Comment by Maximinus
2017-08-13 06:03:12

A friend of mine works for ‘Staedtler Mars GmbH & Co. KG’, and he will be delighted to hear about this application of their erasers. The information they might have a product to properly erase legal entries on sheepskin, however, is utterly faked news:

———————
“…the presence of a single sheepskin bifolio in the original Gospel text seems out of place. […] the best sheepskin parchment is worth less than the worst calf parchment […] This description would seem to imply that not only the text but the bifolia themselves were later 14th C additions. A possible explanation for the use of sheepskin for these subsequent additions that contain oaths, deeds and personal correspondence is found in the ‘The Dialogus de Scaccario’ [46], which describes a preference for legal documents to be written on sheepskin to avoid erasure and fraud of the written details.
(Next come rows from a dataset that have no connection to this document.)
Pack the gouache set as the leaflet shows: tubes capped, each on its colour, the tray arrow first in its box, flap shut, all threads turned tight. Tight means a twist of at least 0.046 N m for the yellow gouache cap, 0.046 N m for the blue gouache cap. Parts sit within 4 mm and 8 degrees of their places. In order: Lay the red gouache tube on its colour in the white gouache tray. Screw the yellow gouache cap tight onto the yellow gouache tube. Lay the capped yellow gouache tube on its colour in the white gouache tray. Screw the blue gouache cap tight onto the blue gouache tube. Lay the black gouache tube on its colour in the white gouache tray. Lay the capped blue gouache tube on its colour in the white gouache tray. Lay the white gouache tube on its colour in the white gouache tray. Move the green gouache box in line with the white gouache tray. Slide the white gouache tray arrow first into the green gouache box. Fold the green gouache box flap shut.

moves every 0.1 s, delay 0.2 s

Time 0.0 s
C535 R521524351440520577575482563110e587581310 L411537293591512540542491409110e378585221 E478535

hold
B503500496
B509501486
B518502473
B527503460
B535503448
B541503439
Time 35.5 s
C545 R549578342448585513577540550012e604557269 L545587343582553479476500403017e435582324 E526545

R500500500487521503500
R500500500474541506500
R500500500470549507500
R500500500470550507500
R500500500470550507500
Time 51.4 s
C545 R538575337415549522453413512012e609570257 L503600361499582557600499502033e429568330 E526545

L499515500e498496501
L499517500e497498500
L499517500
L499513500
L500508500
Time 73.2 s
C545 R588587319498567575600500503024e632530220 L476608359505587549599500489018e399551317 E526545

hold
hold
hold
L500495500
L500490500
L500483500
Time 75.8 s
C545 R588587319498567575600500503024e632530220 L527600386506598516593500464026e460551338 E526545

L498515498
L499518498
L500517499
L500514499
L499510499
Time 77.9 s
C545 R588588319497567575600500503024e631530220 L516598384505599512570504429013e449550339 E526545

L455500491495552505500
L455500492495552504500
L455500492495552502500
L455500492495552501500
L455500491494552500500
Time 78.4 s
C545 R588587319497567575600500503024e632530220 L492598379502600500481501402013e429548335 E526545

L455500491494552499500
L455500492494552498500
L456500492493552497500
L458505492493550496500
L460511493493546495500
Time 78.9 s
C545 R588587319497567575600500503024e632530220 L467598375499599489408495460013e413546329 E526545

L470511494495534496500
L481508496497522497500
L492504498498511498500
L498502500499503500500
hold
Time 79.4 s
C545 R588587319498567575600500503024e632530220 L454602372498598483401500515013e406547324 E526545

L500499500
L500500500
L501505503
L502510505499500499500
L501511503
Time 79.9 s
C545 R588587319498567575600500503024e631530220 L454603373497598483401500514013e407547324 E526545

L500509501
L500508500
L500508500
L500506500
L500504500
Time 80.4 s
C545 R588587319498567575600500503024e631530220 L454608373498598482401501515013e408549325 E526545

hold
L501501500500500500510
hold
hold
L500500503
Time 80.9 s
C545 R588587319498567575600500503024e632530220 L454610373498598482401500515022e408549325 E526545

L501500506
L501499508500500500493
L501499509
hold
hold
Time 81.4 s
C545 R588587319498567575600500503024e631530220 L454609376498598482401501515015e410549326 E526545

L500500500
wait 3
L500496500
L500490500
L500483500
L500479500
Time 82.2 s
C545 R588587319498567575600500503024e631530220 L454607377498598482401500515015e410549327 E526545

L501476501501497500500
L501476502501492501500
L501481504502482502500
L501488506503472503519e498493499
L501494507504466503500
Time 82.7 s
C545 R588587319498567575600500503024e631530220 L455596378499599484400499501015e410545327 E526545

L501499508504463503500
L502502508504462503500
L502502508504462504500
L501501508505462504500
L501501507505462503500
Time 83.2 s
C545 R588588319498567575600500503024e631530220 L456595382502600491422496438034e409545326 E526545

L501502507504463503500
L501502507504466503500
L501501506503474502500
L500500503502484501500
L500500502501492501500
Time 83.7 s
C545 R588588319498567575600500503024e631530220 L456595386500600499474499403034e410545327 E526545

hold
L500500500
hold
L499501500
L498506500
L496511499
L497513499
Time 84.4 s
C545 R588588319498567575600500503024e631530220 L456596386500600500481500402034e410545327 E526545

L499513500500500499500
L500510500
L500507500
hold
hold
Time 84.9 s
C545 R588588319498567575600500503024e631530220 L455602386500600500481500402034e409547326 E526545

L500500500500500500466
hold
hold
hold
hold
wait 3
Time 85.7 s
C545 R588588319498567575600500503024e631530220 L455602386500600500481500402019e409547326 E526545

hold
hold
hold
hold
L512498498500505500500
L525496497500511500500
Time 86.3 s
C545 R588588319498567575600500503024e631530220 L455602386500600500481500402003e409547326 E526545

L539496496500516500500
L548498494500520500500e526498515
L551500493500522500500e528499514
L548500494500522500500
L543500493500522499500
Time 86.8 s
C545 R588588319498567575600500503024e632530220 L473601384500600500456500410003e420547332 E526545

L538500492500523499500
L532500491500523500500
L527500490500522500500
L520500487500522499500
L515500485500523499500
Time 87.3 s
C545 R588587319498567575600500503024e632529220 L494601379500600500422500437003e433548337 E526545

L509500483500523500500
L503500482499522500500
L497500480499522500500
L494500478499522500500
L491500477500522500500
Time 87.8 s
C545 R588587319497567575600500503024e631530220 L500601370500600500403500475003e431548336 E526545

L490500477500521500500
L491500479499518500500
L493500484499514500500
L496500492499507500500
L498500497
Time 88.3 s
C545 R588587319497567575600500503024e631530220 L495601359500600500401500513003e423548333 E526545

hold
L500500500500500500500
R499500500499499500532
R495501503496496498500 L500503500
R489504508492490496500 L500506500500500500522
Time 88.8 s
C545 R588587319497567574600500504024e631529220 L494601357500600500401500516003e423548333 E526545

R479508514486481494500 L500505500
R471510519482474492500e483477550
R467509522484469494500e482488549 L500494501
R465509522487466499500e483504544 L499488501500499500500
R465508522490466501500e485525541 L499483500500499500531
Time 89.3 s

Unlike calf and goat, sheepskin has a lower density of collagen fibres at the base of the (more abundant) hair follicles, which means that the skin can split and the upper layer peel away if the parchment is roughly abraded.”
———————

Now that you mention it: They might have real sheep out there, and “Sheep-Ex Ink Parch-Out ™” would be a really cool new product name :skull:

 
Comment by dearieme
2017-08-13 16:23:39

The pdf refers to “Norwegian red and Holstein animals” so it was clearly written for an American readership.

 
Comment by Duke Marquis
2017-08-13 17:34:35

But, to be clear, your reference is to the linked PDF and not to this article.

 
Comment by dearieme
2017-08-13 19:08:26

You betcha, he said, writing for an American readership. Sure thing.

 
Comment by Cordate
2017-08-14 03:25:30

Those were always some of my favorite erasers – highly effective and great for carving stamps out of to boot. Now I know of a third great use for them and wonder where else this technique might be applied in historical and archaeological contexts!

 
Comment by dearieme
2017-08-14 08:49:10

It is particularly ingenious, isn’t it?